Поднятая целина - Михаил Шолохов
Шрифт:
Интервал:
Закладка:
— Бери, Лукич, седла, а я возьму остальное. Пойдем, спрячем все это в надежном и сухом месте. Может быть, в этом, как его… э, черт его… в сарае, где у тебя сложены кизяки, а?
— Место подходящее, пойдемте, — охотно согласился Яков Лукич, не чаявший выбраться из горенки.
Он уже взял было на руки одно седло, но тут Лятьевский вскочил с кровати как ошпаренный, бешено сверкая глазом, зашипел:
— Что вы делаете? Я спрашиваю вас: что вы изволите делать?
Половцев, склонившийся над буркой, выпрямился, холодно спросил:
— Ну, а в чем дело? Что вас так взволновало?
— Как же вы не понимаете? Прячьте, если вам угодно, седла и вот этот металлолом, но пулемет и диски оставьте! Вы живете не на даче у приятеля, и пулемет нам может понадобиться в любую минуту. Вы это понимаете, надеюсь?
После короткого раздумья Половцев согласился:
— Пожалуй, вы правы, радзивилловский ублюдок. Тогда пусть все останется здесь. Иди, Лукич, спать, можешь быть свободен.
И до чего же прочной на сохранность оказалась старая служивская закваска! Не успел Яков Лукич и подумать о чем-либо, а босые ноги его уже сами по себе, непроизвольно, сделали «налево кругом», и натруженные пятки сухо и почти неслышно стукнулись одна о другую. Заметивший это Половцев слегка улыбнулся, а Яков Лукич, только притворив за собой дверь, понял свою оплошность, крякнул от конфуза, подумал: «Попутал меня этот бородатый черт своей выправкой!»

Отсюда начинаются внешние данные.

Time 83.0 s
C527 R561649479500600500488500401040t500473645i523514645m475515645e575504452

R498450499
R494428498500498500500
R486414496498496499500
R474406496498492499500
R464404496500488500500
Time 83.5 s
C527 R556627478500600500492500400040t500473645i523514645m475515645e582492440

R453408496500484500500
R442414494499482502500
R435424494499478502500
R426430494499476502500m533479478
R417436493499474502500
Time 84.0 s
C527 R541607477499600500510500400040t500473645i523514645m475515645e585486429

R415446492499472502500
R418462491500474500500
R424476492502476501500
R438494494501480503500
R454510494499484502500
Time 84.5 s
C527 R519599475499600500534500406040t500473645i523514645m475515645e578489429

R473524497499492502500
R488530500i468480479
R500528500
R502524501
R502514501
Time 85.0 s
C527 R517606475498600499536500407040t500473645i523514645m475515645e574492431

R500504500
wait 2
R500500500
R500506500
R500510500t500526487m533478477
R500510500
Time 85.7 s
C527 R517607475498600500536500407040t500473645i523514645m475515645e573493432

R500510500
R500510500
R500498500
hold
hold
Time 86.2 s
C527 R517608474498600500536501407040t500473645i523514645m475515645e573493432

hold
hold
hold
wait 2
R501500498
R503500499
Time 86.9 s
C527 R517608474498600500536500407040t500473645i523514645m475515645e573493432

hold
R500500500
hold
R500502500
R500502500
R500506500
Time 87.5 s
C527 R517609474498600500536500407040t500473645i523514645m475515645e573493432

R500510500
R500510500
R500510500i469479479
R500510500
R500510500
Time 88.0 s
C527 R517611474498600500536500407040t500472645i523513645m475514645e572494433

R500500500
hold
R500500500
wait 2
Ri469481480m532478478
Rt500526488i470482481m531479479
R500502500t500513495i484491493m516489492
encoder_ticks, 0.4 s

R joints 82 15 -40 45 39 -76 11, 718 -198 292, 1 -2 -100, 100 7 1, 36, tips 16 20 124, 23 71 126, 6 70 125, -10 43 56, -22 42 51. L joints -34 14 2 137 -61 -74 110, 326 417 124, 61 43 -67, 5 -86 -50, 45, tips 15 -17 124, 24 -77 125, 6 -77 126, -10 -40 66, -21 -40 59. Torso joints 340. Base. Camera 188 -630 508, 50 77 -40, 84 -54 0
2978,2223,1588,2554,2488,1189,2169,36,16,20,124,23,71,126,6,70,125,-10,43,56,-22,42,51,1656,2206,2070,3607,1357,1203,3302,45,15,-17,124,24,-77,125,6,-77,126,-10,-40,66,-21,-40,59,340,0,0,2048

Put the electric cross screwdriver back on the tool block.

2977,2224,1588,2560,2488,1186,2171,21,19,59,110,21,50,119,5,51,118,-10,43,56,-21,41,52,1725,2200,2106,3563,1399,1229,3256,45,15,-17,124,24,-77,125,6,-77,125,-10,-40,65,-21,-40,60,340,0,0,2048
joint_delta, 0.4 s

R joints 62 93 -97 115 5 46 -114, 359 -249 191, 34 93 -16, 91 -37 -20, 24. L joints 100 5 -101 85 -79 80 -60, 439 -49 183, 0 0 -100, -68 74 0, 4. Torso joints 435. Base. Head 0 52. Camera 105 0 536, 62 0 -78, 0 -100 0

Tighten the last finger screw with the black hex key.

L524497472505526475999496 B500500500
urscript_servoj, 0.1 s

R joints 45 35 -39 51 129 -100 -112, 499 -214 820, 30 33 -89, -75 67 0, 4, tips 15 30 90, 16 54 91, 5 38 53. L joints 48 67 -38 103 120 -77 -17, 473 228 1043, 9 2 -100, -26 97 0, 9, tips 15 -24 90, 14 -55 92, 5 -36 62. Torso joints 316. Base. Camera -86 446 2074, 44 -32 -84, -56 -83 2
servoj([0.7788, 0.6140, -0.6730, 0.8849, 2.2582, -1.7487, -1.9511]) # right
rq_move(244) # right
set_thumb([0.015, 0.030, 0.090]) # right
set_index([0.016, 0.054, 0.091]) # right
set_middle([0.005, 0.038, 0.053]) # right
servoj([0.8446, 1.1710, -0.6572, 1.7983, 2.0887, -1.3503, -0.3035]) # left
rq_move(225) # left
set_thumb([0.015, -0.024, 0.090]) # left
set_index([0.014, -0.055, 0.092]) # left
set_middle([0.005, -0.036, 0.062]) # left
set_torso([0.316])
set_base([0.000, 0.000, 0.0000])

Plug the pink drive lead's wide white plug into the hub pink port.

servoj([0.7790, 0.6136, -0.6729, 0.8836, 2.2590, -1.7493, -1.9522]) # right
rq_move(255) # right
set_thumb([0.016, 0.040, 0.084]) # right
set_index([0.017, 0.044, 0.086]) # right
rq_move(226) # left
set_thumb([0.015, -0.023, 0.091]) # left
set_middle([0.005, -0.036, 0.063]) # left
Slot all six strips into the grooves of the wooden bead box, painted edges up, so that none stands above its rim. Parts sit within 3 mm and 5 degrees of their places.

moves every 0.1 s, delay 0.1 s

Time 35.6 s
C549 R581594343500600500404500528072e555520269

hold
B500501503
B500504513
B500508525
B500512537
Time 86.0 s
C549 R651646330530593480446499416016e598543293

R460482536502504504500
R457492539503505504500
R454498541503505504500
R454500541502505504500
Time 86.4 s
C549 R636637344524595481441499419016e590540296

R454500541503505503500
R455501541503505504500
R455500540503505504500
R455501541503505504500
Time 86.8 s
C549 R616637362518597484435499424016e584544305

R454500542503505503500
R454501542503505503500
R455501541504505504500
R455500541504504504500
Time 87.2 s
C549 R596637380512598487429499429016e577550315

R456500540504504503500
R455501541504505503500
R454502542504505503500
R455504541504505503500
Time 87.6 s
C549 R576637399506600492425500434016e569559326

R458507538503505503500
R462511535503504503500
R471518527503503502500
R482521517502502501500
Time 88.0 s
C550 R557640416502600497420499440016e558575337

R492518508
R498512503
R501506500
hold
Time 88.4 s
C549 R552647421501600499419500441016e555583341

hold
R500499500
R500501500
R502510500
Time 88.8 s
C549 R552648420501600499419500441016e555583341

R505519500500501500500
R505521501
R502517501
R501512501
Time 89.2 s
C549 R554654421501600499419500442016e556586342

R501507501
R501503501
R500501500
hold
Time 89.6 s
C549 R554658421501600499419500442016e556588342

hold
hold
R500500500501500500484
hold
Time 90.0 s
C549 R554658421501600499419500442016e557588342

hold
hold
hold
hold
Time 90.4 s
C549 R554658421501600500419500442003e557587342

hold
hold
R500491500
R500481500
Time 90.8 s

До самого рассвета он не сомкнул глаз. Надежды на успех восстания сменялись у него опасениями провала и запоздалыми раскаяниями по поводу того, что очень уж опрометчиво связал свою судьбу с такими отпетыми людьми, как Половцев и Лятьевский. «Эх, поспешил я, влез как кур во щи! — мысленно сокрушался Яков Лукич. — Было бы мне, старому дураку, выждать, постоять в сторонке, не примолвливать поначалу Александра Анисимовича. Взяли бы они верх над коммунистами — вот тогда и мне можно было бы к ним пристать на готовенькое, а так — очень даже просто подведут они меня, как слепого, под монастырь… И так рассудить: ежели я в стороне, да другой, да третий, тогда что же получится? Век на своем хребту возить Советскую власть? Тоже не годится! А подобру-поздорову она с нас не слезет, ох не слезет! Скорее бы уже какой-нибудь конец приходил… Обещает Александр Анисимович и десант из-за границы, и подмогу от кубанцев, мягко стелет, а каково спать будет? Господь его милостивый знает! А ну как союзники отломят высаживаться на нашу землю, тогда что? Пришлют, как в девятнадцатом году, английские шинели, а сами будут у себя дома кофеи распивать да со своими бабами в утеху играть, — вот тогда что мы будем делать с одними ихними шинелями? Кровяные сопли будем утирать полами этих шинелей, только и всего. Побьют нас большевики, видит бог, побьют! Им это дело привычное. Тогда уж пропадем все, кто супротив них встанет. Дымом возьмется донская землица!»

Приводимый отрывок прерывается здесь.